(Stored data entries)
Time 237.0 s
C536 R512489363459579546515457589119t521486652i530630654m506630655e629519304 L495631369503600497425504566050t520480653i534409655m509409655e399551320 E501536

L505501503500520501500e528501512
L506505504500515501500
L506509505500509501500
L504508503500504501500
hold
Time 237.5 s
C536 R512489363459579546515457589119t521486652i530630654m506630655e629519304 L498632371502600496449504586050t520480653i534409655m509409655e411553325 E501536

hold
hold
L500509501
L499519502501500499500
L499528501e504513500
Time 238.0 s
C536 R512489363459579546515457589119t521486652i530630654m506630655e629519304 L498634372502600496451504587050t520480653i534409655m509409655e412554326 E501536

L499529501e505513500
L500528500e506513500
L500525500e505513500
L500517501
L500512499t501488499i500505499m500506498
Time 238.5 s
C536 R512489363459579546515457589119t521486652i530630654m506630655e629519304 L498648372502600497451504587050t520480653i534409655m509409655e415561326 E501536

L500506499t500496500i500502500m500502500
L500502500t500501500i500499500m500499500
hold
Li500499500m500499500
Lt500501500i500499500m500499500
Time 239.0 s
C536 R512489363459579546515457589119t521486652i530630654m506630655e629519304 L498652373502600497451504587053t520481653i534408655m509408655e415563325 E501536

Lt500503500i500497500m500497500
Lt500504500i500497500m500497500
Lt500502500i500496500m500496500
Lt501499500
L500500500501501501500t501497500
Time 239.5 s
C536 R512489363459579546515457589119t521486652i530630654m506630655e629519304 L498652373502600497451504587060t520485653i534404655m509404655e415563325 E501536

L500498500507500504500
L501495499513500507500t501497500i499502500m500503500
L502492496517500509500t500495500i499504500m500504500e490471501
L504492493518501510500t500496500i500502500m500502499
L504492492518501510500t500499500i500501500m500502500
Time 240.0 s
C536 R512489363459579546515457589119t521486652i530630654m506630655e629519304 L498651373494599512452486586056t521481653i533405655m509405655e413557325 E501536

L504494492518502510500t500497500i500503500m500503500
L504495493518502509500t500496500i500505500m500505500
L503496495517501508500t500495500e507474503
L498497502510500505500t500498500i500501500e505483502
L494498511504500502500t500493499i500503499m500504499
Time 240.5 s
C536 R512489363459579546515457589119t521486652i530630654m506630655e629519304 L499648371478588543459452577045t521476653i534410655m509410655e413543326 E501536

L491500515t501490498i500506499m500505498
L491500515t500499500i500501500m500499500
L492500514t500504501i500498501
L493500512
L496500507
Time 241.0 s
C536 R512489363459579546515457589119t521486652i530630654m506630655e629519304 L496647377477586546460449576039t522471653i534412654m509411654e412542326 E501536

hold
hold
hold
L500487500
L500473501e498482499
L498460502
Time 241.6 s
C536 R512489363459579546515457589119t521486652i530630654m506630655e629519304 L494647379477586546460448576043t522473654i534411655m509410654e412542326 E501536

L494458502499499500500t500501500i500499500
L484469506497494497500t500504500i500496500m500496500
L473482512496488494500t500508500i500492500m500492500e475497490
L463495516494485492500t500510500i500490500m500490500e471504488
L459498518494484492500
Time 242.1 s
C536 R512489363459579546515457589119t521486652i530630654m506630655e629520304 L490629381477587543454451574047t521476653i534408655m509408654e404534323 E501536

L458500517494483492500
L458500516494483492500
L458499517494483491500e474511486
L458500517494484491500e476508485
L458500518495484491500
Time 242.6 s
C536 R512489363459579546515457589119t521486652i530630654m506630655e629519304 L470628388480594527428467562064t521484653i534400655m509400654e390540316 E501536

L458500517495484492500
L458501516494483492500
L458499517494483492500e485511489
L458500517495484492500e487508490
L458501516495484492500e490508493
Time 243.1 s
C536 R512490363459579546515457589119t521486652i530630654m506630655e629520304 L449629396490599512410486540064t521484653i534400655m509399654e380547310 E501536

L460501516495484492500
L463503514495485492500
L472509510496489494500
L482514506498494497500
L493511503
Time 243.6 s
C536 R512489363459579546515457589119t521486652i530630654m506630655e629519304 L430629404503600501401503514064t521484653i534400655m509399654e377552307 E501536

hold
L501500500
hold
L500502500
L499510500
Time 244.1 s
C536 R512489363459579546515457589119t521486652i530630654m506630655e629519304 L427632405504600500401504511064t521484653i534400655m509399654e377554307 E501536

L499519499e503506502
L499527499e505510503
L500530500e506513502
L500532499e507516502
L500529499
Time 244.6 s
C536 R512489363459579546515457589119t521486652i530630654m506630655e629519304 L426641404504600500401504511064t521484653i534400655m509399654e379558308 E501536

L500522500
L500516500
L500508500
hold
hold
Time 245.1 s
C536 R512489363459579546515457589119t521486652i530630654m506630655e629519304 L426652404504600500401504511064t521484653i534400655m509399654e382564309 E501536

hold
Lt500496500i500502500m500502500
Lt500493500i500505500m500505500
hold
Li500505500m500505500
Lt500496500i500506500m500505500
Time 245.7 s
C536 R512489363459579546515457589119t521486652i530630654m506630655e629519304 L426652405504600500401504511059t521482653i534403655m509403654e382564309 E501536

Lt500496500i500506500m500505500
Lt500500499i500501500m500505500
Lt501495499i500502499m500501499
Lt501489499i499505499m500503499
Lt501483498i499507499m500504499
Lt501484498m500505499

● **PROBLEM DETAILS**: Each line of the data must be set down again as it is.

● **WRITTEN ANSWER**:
Time 237.0 s
C536 R512489363459579546515457589119t521486652i530630654m506630655e629519304 L495631369503600497425504566050t520480653i534409655m509409655e399551320 E501536

L505501503500520501500e528501512
L506505504500515501500
L506509505500509501500
L504508503500504501500
hold
Time 237.5 s
C536 R512489363459579546515457589119t521486652i530630654m506630655e629519304 L498632371502600496449504586050t520480653i534409655m509409655e411553325 E501536

hold
hold
L500509501
L499519502501500499500
L499528501e504513500
Time 238.0 s
C536 R512489363459579546515457589119t521486652i530630654m506630655e629519304 L498634372502600496451504587050t520480653i534409655m509409655e412554326 E501536

L499529501e505513500
L500528500e506513500
L500525500e505513500
L500517501
L500512499t501488499i500505499m500506498
Time 238.5 s
C536 R512489363459579546515457589119t521486652i530630654m506630655e629519304 L498648372502600497451504587050t520480653i534409655m509409655e415561326 E501536

L500506499t500496500i500502500m500502500
L500502500t500501500i500499500m500499500
hold
Li500499500m500499500
Lt500501500i500499500m500499500
Time 239.0 s
C536 R512489363459579546515457589119t521486652i530630654m506630655e629519304 L498652373502600497451504587053t520481653i534408655m509408655e415563325 E501536

Lt500503500i500497500m500497500
Lt500504500i500497500m500497500
Lt500502500i500496500m500496500
Lt501499500
L500500500501501501500t501497500
Time 239.5 s
C536 R512489363459579546515457589119t521486652i530630654m506630655e629519304 L498652373502600497451504587060t520485653i534404655m509404655e415563325 E501536

L500498500507500504500
L501495499513500507500t501497500i499502500m500503500
L502492496517500509500t500495500i499504500m500504500e490471501
L504492493518501510500t500496500i500502500m500502499
L504492492518501510500t500499500i500501500m500502500
Time 240.0 s
C536 R512489363459579546515457589119t521486652i530630654m506630655e629519304 L498651373494599512452486586056t521481653i533405655m509405655e413557325 E501536

L504494492518502510500t500497500i500503500m500503500
L504495493518502509500t500496500i500505500m500505500
L503496495517501508500t500495500e507474503
L498497502510500505500t500498500i500501500e505483502
L494498511504500502500t500493499i500503499m500504499
Time 240.5 s
C536 R512489363459579546515457589119t521486652i530630654m506630655e629519304 L499648371478588543459452577045t521476653i534410655m509410655e413543326 E501536

L491500515t501490498i500506499m500505498
L491500515t500499500i500501500m500499500
L492500514t500504501i500498501
L493500512
L496500507
Time 241.0 s
C536 R512489363459579546515457589119t521486652i530630654m506630655e629519304 L496647377477586546460449576039t522471653i534412654m509411654e412542326 E501536

hold
hold
hold
L500487500
L500473501e498482499
L498460502
Time 241.6 s
C536 R512489363459579546515457589119t521486652i530630654m506630655e629519304 L494647379477586546460448576043t522473654i534411655m509410654e412542326 E501536

L494458502499499500500t500501500i500499500
L484469506497494497500t500504500i500496500m500496500
L473482512496488494500t500508500i500492500m500492500e475497490
L463495516494485492500t500510500i500490500m500490500e471504488
L459498518494484492500
Time 242.1 s
C536 R512489363459579546515457589119t521486652i530630654m506630655e629520304 L490629381477587543454451574047t521476653i534408655m509408654e404534323 E501536

L458500517494483492500
L458500516494483492500
L458499517494483491500e474511486
L458500517494484491500e476508485
L458500518495484491500
Time 242.6 s
C536 R512489363459579546515457589119t521486652i530630654m506630655e629519304 L470628388480594527428467562064t521484653i534400655m509400654e390540316 E501536

L458500517495484492500
L458501516494483492500
L458499517494483492500e485511489
L458500517495484492500e487508490
L458501516495484492500e490508493
Time 243.1 s
C536 R512490363459579546515457589119t521486652i530630654m506630655e629520304 L449629396490599512410486540064t521484653i534400655m509399654e380547310 E501536

L460501516495484492500
L463503514495485492500
L472509510496489494500
L482514506498494497500
L493511503
Time 243.6 s
C536 R512489363459579546515457589119t521486652i530630654m506630655e629519304 L430629404503600501401503514064t521484653i534400655m509399654e377552307 E501536

hold
L501500500
hold
L500502500
L499510500
Time 244.1 s
C536 R512489363459579546515457589119t521486652i530630654m506630655e629519304 L427632405504600500401504511064t521484653i534400655m509399654e377554307 E501536

L499519499e503506502
L499527499e505510503
L500530500e506513502
L500532499e507516502
L500529499
Time 244.6 s
C536 R512489363459579546515457589119t521486652i530630654m506630655e629519304 L426641404504600500401504511064t521484653i534400655m509399654e379558308 E501536

L500522500
L500516500
L500508500
hold
hold
Time 245.1 s
C536 R512489363459579546515457589119t521486652i530630654m506630655e629519304 L426652404504600500401504511064t521484653i534400655m509399654e382564309 E501536

hold
Lt500496500i500502500m500502500
Lt500493500i500505500m500505500
hold
Li500505500m500505500
Lt500496500i500506500m500505500
Time 245.7 s
C536 R512489363459579546515457589119t521486652i530630654m506630655e629519304 L426652405504600500401504511059t521482653i534403655m509403654e382564309 E501536

Lt500496500i500506500m500505500
Lt500500499i500501500m500505500
Lt501495499i500502499m500501499
Lt501489499i499505499m500503499
Lt501483498i499507499m500504499
Lt501484498m500505499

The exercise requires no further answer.